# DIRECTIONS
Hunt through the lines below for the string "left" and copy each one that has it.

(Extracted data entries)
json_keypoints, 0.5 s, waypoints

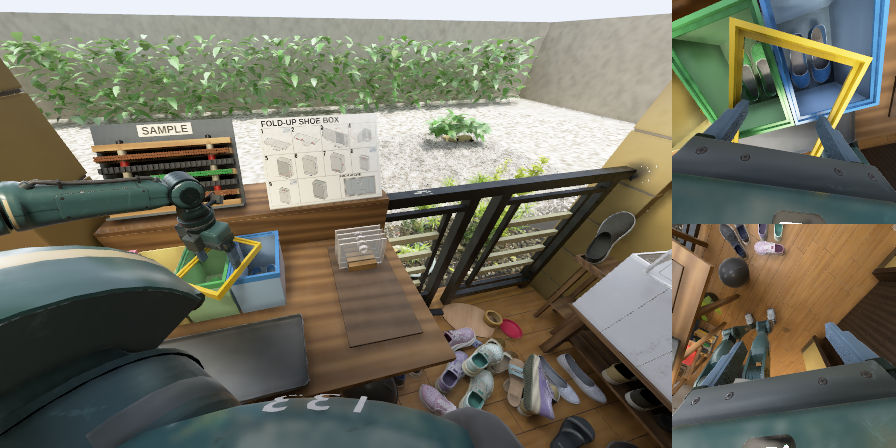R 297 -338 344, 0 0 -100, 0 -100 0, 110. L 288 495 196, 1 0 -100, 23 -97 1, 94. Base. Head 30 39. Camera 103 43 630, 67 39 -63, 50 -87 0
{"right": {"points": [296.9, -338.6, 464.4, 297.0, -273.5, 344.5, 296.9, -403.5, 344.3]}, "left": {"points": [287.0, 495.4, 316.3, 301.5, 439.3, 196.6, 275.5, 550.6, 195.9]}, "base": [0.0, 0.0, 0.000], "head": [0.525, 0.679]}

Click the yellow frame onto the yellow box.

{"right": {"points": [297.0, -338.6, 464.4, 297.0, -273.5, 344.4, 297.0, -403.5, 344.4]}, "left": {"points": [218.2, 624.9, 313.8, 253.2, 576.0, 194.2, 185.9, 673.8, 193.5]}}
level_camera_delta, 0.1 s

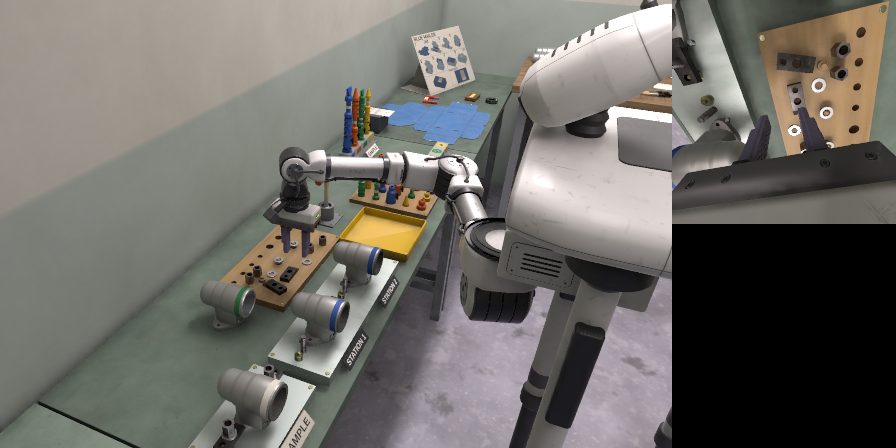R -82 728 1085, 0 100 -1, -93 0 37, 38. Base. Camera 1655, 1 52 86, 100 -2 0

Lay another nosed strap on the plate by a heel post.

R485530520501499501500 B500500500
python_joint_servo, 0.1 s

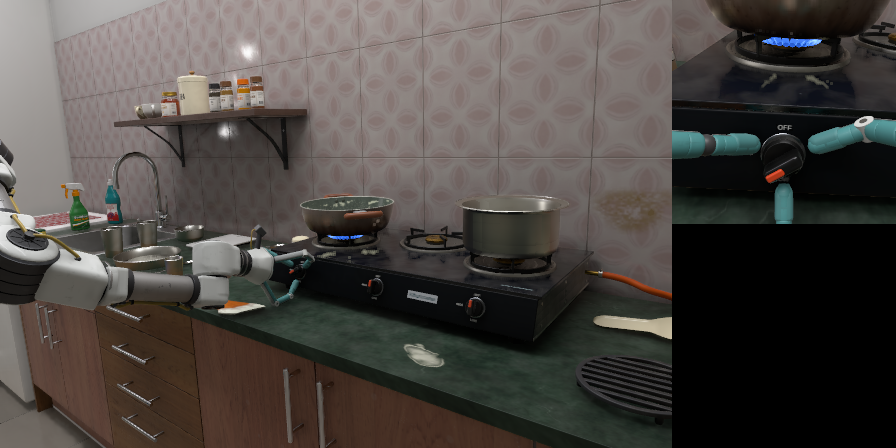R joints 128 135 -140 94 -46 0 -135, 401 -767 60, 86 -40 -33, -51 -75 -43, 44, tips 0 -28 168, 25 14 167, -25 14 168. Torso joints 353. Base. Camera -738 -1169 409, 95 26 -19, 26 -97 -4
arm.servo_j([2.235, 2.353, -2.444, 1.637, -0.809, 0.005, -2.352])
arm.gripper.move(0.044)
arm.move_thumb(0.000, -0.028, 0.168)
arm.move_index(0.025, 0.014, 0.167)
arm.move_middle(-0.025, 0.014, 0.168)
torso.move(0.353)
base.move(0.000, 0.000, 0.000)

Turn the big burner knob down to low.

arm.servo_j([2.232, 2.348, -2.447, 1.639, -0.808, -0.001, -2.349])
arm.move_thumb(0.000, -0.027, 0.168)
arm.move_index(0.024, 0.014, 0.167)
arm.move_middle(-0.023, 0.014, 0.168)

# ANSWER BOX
{"right": {"points": [296.9, -338.6, 464.4, 297.0, -273.5, 344.5, 296.9, -403.5, 344.3]}, "left": {"points": [287.0, 495.4, 316.3, 301.5, 439.3, 196.6, 275.5, 550.6, 195.9]}, "base": [0.0, 0.0, 0.000], "head": [0.525, 0.679]}
{"right": {"points": [297.0, -338.6, 464.4, 297.0, -273.5, 344.4, 297.0, -403.5, 344.4]}, "left": {"points": [218.2, 624.9, 313.8, 253.2, 576.0, 194.2, 185.9, 673.8, 193.5]}}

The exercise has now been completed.